Fest steht: Zu tun gibt’s genug. Im Winter müssen Hoffmanns Patienten bis zu drei Monate auf einen Termin warten. Im Sommer sind es nur einige Wochen. Denn wenn einem Mann mit Waschbärbauch Fett abgesaugt wird, muss er nachher rund 14 Tage einen Mieder tragen – kein wirkliches schönes Accessoire für einen Strandurlaub.

„Du siehst so entspannt aus. Warst du im Urlaub?“, wurde Hoffmann neulich gefragt, nachdem er sich selbst Botox spritzte. Das fühle sich gut an, sagt Hoffmann, und steigere das Selbstbewusstsein. Aber man dürfe Patienten nichts vormachen: „Ein hässliches Entlein, das stark unter seinen Schwimmringen leidet, kommt nicht plötzlich durch einen Operation wieder total gut im Leben zurecht. Die Psyche eines Menschen ist mit dem Skalpell nicht zu heilen.“

Seifen-Oper auf RTL 2

Ganz anders sieht das offenbar Prof. Dr. Werner Mang, Direktor der Bodenseeklinik für plastische und ästhetische Chirurgie in Lindau, eine der größten Schönheitskliniken Deutschland. Er unterstützt die mit neuen Folgen startende Reality-Soap „Extrem schön! Endlich ein neues Leben“ (RTL 2, 22.10 Uhr), in der Menschen zu starähnlichen Laufsteg-Schönheiten umoperiert werden. Das Format hat laut der Kommission für Jugendmedienschutz in der ersten Staffel einseitig und ausschließlich positiv über rein ästhetisch motivierte Schönheits-OPs berichtet.

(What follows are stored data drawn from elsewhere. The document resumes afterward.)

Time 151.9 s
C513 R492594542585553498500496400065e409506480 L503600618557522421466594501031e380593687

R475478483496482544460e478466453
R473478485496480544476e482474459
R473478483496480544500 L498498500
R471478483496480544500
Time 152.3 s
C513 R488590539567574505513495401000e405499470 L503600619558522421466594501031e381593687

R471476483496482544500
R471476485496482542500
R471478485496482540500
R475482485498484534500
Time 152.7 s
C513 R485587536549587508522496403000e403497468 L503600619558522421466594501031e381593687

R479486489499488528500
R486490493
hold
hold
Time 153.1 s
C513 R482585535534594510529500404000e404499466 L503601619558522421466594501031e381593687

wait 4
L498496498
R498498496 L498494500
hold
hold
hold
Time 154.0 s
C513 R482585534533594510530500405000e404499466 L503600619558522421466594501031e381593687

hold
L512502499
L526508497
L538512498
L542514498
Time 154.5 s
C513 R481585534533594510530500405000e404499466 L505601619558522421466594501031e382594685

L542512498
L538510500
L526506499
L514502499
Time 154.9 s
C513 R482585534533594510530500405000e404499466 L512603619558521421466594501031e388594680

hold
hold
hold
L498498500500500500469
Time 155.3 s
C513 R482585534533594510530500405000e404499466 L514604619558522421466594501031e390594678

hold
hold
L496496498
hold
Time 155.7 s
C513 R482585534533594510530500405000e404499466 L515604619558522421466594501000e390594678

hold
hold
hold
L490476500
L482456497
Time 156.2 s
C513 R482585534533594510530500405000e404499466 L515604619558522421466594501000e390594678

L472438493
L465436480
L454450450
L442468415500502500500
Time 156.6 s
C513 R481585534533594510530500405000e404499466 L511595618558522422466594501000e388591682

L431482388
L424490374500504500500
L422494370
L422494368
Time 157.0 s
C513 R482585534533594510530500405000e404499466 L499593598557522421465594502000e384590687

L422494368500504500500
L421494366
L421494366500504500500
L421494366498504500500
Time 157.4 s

Mang verteidigt „Extrem schön“. Den Protagonisten werde „nicht vermittelt, dass sie zu einem Star umoperiert werden, sondern dass ihnen geholfen werden soll, ein neues Leben anzufangen“. Das Format sei nicht reißerisch, sondern zeige „Seelenheil mit dem Skalpell“. Sein Bochumer Kollege Klaus Hoffmann hingegen hat für das Format nicht viel übrig. „Indiskutabel“ sei das, „grenzwertig“.

Lieber guten Wein

Doch die Sendungen werden geschaut. Das bleibt nicht ohne Wirkung. „Die Mehrheit meiner Patienten ist von diesen Formaten getrimmt. Die kommen vorbei und fragen: ‚Was können Sie mir empfehlen?“ „Ich“, sagt Hoffmann dann immer, „empfehle Ihnen einen guten Wein, sonst gar nichts.“ 30 bis 40 Prozent seiner Patienten-Wünsche müsse er ablehnen, etwa wenn eine Operation gemacht werden soll, „um eine Ehe zu retten“ oder statt die Ernährung umzustellen und Sport zu machen, „einfach regelmäßig fett abgesaugt werden soll“.

Laufen in Zeiten, in denen Schönheit käuflich ist, demnächst immer mehr strahlende „Einheitsmänner“ durch die Innenstädte? „Nein“, sagt Hoffmann, „Operationen müssen immer individuell sein und persönliche Markenzeichen berücksichtigen.“

Der Trend zur gekauften Schönheit wird anhalten. Der Hamburger Trendforscher Prof. Peter Wippermann prognostiziert, dass der Alterungsprozess in Zukunft entweder ein Zeichen von gesellschaftlichem Widerstand oder von Armut sein wird.